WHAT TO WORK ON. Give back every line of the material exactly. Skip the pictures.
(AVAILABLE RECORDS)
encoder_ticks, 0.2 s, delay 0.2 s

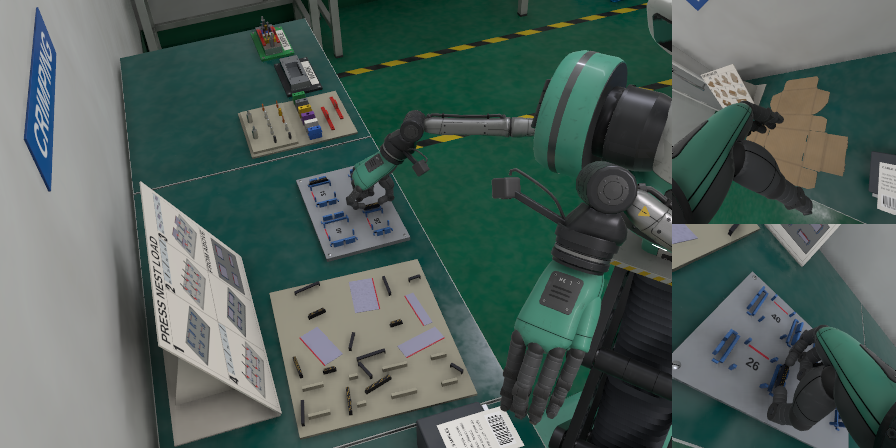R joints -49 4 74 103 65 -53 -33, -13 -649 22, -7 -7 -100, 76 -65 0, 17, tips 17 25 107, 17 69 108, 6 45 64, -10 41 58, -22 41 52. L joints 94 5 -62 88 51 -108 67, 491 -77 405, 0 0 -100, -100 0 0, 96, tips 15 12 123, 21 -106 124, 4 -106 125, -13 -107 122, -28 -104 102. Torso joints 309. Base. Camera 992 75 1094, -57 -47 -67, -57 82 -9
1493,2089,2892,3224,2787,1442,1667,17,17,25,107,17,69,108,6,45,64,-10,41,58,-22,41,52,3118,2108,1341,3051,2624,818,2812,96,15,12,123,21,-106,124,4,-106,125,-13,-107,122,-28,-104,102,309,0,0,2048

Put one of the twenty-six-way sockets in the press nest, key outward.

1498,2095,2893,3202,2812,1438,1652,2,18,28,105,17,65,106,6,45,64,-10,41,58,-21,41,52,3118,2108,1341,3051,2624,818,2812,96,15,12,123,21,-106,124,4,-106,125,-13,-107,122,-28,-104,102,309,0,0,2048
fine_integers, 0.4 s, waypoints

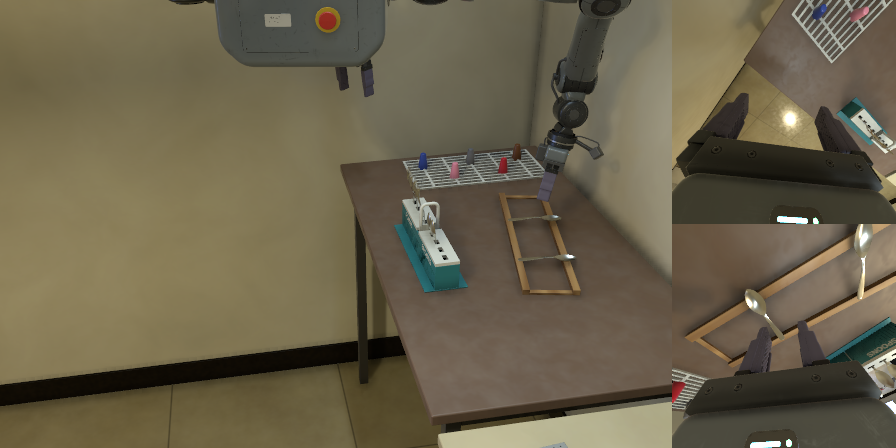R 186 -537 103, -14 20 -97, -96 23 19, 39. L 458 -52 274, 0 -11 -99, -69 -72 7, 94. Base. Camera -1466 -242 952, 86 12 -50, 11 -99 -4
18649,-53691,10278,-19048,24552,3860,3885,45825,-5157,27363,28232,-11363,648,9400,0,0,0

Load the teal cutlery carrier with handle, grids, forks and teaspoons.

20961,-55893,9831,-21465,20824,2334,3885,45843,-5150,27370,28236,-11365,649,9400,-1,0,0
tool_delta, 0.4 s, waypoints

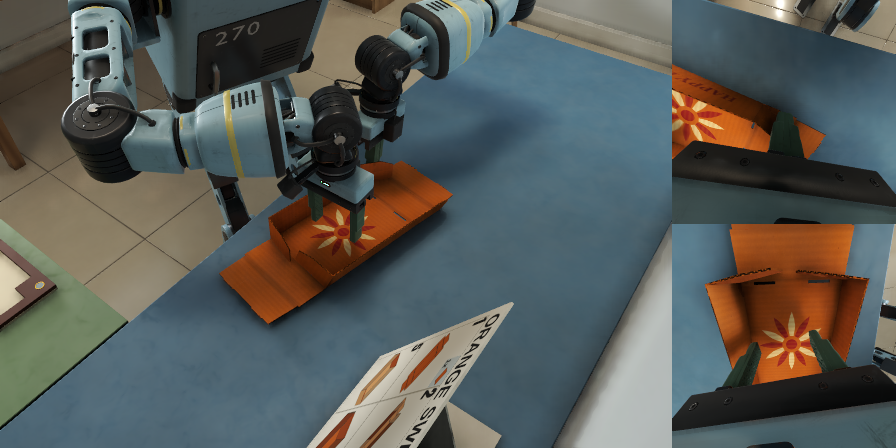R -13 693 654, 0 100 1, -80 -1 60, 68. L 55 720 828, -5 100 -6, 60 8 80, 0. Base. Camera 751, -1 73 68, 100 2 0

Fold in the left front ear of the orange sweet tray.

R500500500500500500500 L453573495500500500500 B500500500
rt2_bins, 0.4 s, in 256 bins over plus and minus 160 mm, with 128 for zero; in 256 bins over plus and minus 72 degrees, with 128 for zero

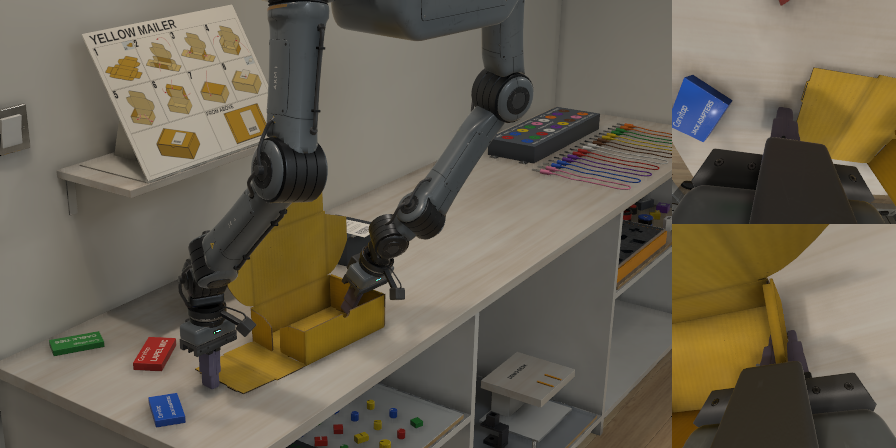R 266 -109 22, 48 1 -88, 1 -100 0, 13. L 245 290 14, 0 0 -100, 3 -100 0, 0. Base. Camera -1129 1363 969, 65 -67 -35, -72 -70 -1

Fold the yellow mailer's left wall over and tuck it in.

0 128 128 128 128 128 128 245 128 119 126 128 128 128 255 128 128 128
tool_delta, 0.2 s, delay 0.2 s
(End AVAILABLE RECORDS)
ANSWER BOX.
encoder_ticks, 0.2 s, delay 0.2 s

R joints -49 4 74 103 65 -53 -33, -13 -649 22, -7 -7 -100, 76 -65 0, 17, tips 17 25 107, 17 69 108, 6 45 64, -10 41 58, -22 41 52. L joints 94 5 -62 88 51 -108 67, 491 -77 405, 0 0 -100, -100 0 0, 96, tips 15 12 123, 21 -106 124, 4 -106 125, -13 -107 122, -28 -104 102. Torso joints 309. Base. Camera 992 75 1094, -57 -47 -67, -57 82 -9
1493,2089,2892,3224,2787,1442,1667,17,17,25,107,17,69,108,6,45,64,-10,41,58,-22,41,52,3118,2108,1341,3051,2624,818,2812,96,15,12,123,21,-106,124,4,-106,125,-13,-107,122,-28,-104,102,309,0,0,2048

Put one of the twenty-six-way sockets in the press nest, key outward.

1498,2095,2893,3202,2812,1438,1652,2,18,28,105,17,65,106,6,45,64,-10,41,58,-21,41,52,3118,2108,1341,3051,2624,818,2812,96,15,12,123,21,-106,124,4,-106,125,-13,-107,122,-28,-104,102,309,0,0,2048
fine_integers, 0.4 s, waypoints

R 186 -537 103, -14 20 -97, -96 23 19, 39. L 458 -52 274, 0 -11 -99, -69 -72 7, 94. Base. Camera -1466 -242 952, 86 12 -50, 11 -99 -4
18649,-53691,10278,-19048,24552,3860,3885,45825,-5157,27363,28232,-11363,648,9400,0,0,0

Load the teal cutlery carrier with handle, grids, forks and teaspoons.

20961,-55893,9831,-21465,20824,2334,3885,45843,-5150,27370,28236,-11365,649,9400,-1,0,0
tool_delta, 0.4 s, waypoints

R -13 693 654, 0 100 1, -80 -1 60, 68. L 55 720 828, -5 100 -6, 60 8 80, 0. Base. Camera 751, -1 73 68, 100 2 0

Fold in the left front ear of the orange sweet tray.

R500500500500500500500 L453573495500500500500 B500500500
rt2_bins, 0.4 s, in 256 bins over plus and minus 160 mm, with 128 for zero; in 256 bins over plus and minus 72 degrees, with 128 for zero

R 266 -109 22, 48 1 -88, 1 -100 0, 13. L 245 290 14, 0 0 -100, 3 -100 0, 0. Base. Camera -1129 1363 969, 65 -67 -35, -72 -70 -1

Fold the yellow mailer's left wall over and tuck it in.

0 128 128 128 128 128 128 245 128 119 126 128 128 128 255 128 128 128
tool_delta, 0.2 s, delay 0.2 s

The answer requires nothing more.